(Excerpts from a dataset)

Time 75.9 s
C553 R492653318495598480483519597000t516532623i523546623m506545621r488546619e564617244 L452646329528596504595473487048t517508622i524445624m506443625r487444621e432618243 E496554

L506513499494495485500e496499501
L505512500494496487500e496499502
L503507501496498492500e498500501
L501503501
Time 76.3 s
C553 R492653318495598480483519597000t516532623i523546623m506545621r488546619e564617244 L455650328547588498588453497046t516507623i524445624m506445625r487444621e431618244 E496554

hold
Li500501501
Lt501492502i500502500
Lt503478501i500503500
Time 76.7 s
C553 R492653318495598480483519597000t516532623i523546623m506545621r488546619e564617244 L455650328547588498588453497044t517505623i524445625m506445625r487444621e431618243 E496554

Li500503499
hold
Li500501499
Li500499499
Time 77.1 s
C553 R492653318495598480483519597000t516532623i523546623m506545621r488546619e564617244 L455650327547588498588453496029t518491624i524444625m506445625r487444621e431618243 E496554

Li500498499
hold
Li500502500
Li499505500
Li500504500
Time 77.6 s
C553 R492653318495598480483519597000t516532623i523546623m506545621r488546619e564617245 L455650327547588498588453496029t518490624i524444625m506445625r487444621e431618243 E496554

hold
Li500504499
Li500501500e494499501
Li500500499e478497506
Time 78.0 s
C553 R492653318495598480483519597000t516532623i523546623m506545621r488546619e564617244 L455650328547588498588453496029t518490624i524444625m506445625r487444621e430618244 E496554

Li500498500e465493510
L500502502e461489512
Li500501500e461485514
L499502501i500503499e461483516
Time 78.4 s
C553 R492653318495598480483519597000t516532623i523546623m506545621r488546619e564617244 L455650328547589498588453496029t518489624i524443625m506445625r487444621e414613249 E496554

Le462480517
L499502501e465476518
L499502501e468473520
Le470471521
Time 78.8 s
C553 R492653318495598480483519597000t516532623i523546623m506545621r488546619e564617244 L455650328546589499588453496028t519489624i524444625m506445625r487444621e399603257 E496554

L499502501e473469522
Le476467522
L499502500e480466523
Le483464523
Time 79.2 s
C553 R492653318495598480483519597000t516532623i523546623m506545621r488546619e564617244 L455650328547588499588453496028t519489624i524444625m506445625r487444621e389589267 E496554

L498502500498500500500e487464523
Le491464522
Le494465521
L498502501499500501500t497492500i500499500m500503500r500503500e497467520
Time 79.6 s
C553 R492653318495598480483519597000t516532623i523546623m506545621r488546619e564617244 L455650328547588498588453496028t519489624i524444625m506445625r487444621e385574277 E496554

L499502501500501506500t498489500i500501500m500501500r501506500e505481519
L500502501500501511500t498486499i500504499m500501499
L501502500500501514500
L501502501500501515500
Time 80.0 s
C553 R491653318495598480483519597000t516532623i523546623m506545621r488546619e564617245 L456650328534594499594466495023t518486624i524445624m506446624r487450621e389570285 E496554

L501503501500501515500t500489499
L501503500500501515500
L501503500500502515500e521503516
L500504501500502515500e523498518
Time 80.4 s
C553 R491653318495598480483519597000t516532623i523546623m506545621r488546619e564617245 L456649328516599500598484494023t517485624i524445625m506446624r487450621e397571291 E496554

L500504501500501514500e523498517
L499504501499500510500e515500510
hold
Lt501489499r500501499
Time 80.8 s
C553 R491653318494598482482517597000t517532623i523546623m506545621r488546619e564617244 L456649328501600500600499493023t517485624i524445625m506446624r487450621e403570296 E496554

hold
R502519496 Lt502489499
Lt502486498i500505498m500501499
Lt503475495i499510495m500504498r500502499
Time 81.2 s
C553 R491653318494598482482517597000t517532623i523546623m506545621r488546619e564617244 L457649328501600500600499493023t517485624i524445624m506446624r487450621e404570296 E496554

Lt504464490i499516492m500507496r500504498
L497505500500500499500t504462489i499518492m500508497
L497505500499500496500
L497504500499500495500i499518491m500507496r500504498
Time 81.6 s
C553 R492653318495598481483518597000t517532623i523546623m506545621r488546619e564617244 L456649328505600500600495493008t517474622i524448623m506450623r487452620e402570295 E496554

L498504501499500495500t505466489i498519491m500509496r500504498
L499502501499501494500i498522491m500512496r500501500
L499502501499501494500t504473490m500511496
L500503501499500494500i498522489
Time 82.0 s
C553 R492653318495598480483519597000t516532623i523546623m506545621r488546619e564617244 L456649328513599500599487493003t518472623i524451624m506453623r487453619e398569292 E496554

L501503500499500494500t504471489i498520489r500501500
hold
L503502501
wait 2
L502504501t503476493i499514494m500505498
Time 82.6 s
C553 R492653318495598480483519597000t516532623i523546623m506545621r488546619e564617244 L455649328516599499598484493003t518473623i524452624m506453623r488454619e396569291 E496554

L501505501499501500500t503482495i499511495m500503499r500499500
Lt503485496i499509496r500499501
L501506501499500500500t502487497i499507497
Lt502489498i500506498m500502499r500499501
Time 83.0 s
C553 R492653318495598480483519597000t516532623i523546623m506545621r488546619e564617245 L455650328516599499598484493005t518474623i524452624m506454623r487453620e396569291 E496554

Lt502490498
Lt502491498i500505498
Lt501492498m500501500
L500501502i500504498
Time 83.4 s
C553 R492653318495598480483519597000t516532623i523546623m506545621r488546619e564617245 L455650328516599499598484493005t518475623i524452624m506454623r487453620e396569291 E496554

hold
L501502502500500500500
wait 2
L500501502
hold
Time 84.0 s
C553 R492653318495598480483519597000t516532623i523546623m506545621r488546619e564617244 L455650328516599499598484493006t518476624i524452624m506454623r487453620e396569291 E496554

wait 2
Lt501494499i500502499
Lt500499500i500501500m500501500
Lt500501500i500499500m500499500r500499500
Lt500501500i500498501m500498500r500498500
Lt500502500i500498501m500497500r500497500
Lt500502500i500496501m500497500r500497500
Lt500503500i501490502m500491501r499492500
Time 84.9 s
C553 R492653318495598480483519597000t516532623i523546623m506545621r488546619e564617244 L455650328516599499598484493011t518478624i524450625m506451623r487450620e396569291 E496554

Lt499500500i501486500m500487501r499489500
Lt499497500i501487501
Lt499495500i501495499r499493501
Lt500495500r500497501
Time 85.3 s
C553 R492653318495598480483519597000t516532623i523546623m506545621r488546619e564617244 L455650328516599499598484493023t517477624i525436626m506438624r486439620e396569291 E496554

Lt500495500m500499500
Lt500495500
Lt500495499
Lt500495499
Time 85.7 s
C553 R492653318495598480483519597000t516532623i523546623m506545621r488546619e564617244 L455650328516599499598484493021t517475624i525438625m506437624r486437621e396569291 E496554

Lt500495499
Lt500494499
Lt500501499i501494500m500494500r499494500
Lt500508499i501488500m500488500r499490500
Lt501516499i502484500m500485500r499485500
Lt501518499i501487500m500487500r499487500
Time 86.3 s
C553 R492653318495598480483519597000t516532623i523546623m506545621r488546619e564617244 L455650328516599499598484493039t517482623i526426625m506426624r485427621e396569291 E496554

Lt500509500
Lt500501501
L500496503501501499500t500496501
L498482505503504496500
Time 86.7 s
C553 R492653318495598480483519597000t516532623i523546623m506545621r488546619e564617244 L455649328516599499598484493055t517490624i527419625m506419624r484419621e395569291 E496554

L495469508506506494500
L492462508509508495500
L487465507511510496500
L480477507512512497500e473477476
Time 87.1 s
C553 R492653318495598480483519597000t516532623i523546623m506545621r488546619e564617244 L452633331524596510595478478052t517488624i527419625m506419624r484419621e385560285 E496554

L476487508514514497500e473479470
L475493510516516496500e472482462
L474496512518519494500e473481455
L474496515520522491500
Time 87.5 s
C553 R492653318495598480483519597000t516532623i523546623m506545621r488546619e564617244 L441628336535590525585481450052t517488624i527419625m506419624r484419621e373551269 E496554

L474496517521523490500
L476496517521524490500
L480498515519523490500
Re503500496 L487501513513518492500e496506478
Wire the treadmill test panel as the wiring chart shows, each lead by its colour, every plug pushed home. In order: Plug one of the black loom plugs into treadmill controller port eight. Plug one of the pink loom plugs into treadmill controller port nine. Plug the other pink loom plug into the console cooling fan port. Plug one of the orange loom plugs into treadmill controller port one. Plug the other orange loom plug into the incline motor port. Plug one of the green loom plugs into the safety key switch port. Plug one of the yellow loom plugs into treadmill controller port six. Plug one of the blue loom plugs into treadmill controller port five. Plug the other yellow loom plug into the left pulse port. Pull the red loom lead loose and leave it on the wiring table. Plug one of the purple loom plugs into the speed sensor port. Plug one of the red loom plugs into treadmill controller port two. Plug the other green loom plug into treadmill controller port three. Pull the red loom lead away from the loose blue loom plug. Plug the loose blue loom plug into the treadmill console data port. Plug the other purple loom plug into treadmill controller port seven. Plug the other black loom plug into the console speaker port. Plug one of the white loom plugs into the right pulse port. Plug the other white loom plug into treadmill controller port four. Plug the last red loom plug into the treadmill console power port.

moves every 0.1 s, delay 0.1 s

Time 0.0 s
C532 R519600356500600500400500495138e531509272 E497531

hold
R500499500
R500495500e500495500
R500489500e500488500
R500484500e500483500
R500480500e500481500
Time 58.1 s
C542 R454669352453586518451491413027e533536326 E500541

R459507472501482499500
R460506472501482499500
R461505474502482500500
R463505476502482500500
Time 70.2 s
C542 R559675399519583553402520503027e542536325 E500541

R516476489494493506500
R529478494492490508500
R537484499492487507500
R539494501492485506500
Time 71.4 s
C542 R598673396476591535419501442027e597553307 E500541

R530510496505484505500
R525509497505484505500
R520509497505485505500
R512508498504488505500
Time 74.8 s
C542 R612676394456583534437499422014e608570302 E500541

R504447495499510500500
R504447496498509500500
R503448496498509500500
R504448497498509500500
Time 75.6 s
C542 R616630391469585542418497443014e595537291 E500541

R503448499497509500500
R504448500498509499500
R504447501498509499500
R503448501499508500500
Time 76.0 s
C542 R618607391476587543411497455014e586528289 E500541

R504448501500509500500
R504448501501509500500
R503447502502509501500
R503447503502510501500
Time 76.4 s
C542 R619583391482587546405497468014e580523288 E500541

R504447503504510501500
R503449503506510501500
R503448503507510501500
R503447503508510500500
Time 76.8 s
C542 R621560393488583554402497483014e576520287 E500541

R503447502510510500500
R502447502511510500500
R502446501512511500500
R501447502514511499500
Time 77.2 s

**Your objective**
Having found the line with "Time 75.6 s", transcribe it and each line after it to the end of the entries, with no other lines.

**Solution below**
Time 75.6 s
C542 R616630391469585542418497443014e595537291 E500541

R503448499497509500500
R504448500498509499500
R504447501498509499500
R503448501499508500500
Time 76.0 s
C542 R618607391476587543411497455014e586528289 E500541

R504448501500509500500
R504448501501509500500
R503447502502509501500
R503447503502510501500
Time 76.4 s
C542 R619583391482587546405497468014e580523288 E500541

R504447503504510501500
R503449503506510501500
R503448503507510501500
R503447503508510500500
Time 76.8 s
C542 R621560393488583554402497483014e576520287 E500541

R503447502510510500500
R502447502511510500500
R502446501512511500500
R501447502514511499500
Time 77.2 s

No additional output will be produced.